Talking to GameInformer, Zampella explains that the big push towards free-to-play was something they looked at but swifty moved away from. “It’s something you look at – obviously a lot of games are going that way. I think there is some truth to it being the future, but I don’t think it’s the only future. There has always been the blockbuster, and I think there always will be. Maybe people will buy less of them, but I don’t always want to play a game where it’s free to play and a dollar for this and a dollar for that. I have some, I play some, but it’s not what everybody wants.”

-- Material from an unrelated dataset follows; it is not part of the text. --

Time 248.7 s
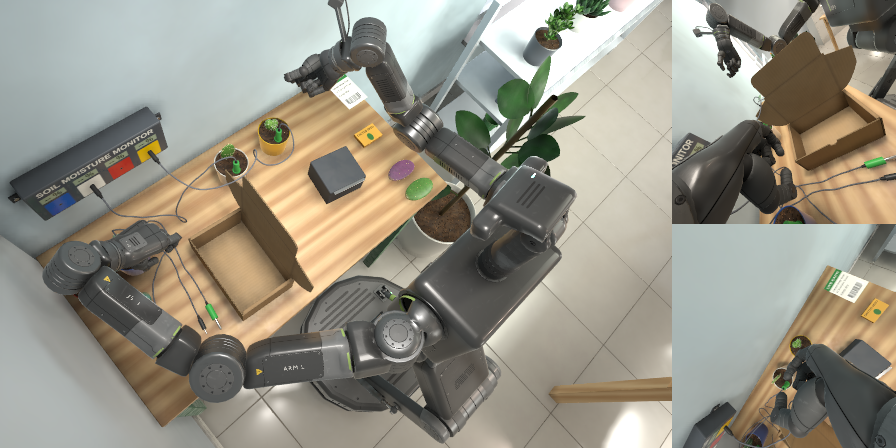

As Respwan expanded, more and more ideas got thrown around for the studio’s big debut. “Our team grew pretty fast, so we had a lot of people with a lot of ideas, and they all wanted their idea to be number one. So we had to figure out how do you focus that down and keep everybody happy. It was a pretty tough process.”

“The choice to do another FPS…we’re doing something new, we wanted the idea to be different and new in terms of gameplay and mechanics,” Zampella said. “Breaking farther beyond that and doing a racing game or something we’re not familiar with wasn’t the smart thing to do. For us it’s something that’s in our wheelhouse that we can innovate on and do something new and expand from there. It was just kind of a natural choice.”

Whilst there’s undoubtedly many out there who sighed at hearing ex-CoD guys were working on a loud and stompy multiplayer game, the team’s E3 presentation demonstrated a game that, whilst certainly wearing its Call of Duty DNA proudly, pushes forward the genre in an interesting direction. A cinematic multiplayer game? Wall-running pilots fighting against mechs that don’t feel like sitting ducks? Despite being an FPS, you can’t say that Respawn haven’t tried to bring something new to the table.